Prenatal Screening – Maternal Serum Screening/Quad Screen
|Test description||Prenatal maternal serum screening consists of measuring four chemical markers present in the mother's blood during pregnancy: alpha-fetoprotein (AFP), human chorionic gonadotropin (hCG), unconjugated estriol (uE3), and dimeric inhibin A (DIA). Abnormal levels of these chemicals may indicate increased risk for neural tube defects (NTDs), Down syndrome, or trisomy 18. This screening test detects approximately 85% of neural tube defects, 70% of Down syndrome, and 60% of pregnancies with trisomy 18. Approximately 5% of all pregnancies tested will have an abnormal screening test requiring additional diagnostic testing. However, most of the pregnancies with an abnormal screen will result in a healthy baby, and only a small number will be diagnosed with an NTD, Down syndrome, or trisomy 18. Inaccurate pregnancy dating (gestational age) and the presence of twins or other multiples can cause an abnormal screening result. Pregnancy dating by ultrasound will ensure the most accurate test result.
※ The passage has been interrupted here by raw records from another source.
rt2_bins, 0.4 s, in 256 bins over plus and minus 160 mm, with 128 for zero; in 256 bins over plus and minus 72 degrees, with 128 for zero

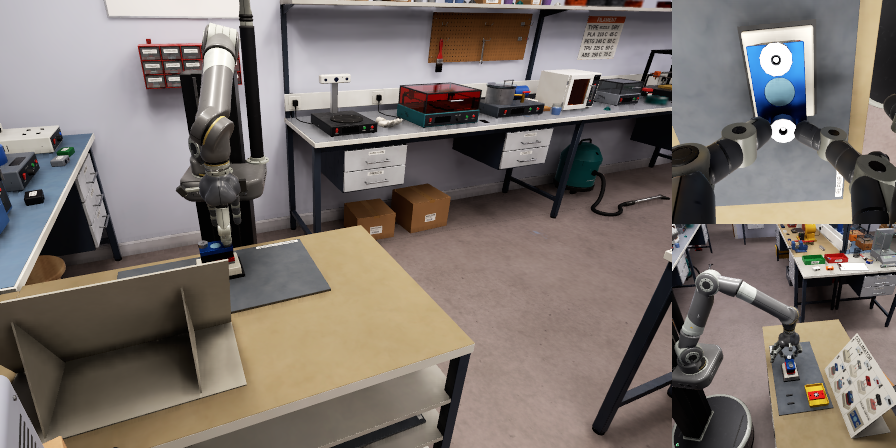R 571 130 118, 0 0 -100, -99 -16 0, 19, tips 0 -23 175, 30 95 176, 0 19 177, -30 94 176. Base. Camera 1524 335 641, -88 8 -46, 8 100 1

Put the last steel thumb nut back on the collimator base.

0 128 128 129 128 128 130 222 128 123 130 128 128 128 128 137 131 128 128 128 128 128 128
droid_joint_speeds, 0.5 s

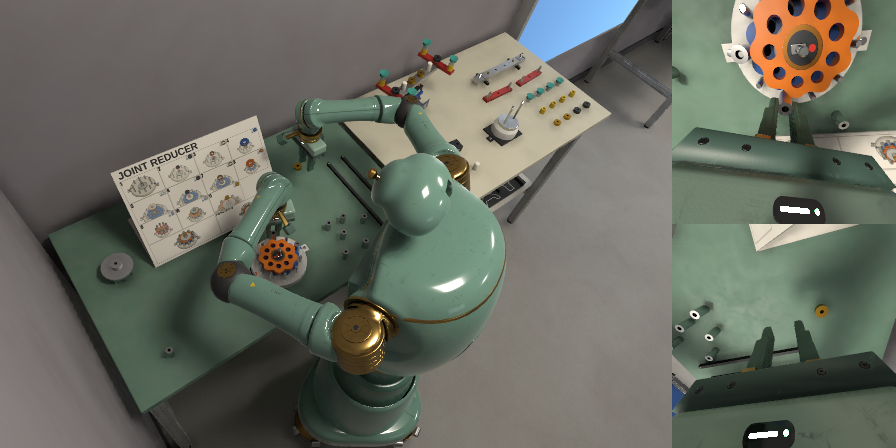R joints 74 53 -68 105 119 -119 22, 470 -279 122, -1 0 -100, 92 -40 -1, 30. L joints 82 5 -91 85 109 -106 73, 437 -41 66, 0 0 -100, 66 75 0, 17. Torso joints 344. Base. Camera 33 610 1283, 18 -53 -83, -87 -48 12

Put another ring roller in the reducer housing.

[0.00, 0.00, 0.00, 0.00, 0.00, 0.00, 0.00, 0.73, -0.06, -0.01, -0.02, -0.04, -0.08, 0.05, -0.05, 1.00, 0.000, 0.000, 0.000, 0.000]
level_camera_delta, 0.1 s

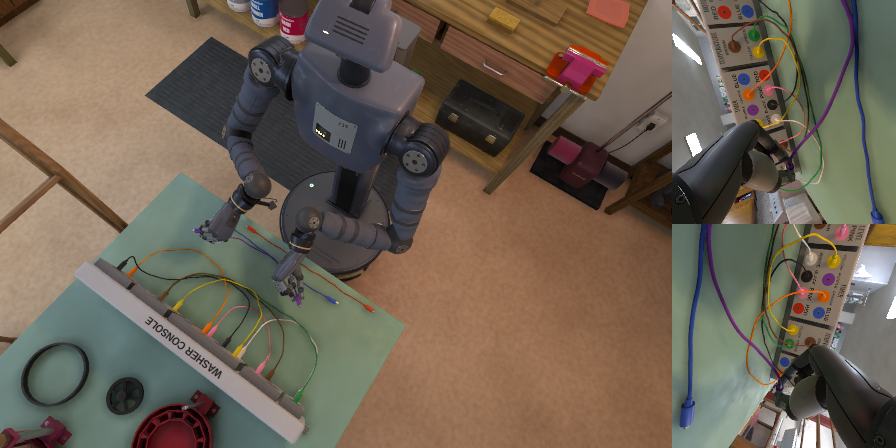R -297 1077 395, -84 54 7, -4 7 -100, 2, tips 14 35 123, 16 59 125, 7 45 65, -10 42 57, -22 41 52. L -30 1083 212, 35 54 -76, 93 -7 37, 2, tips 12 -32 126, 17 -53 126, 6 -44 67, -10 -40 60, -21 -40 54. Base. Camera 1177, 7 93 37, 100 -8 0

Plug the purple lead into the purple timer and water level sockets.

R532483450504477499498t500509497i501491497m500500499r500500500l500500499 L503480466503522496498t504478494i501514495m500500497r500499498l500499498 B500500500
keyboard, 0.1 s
Maternal age, race, maternal weight, twins, and maternal diabetes are also important factors in the interpretation of the results. Genetic counseling and prenatal diagnostic testing should be considered with any positive maternal serum screening result.|
|Indications||The maternal serum screen is a blood test available to all pregnant women to identify pregnancies at increased risk for neural tube defects, Down syndrome, and trisomy 18.|
|Specimen Requirements||3-5 ml of blood in a red top tube or 2 ml serum (no anticoagulant) between 15 and 20 weeks gestation.|
|Transport||Transport samples at room temperature by first class mail or overnight courier on the day the sample is obtained. Protect from extreme temperatures when necessary. If shipment is delayed, serum sample may be stored up to 6 days at 2-8 degrees C. For longer periods, store samples at -20 degrees C. Repeated freezing and thawing should be avoided. Do not freeze whole blood.|
|Turnaround time||7 days|
|CPT Codes||82105, 84702, 82677, 86336|
The Biochemical Lab provides diagnostic and screening tests for a variety of inherited metabolic disorders.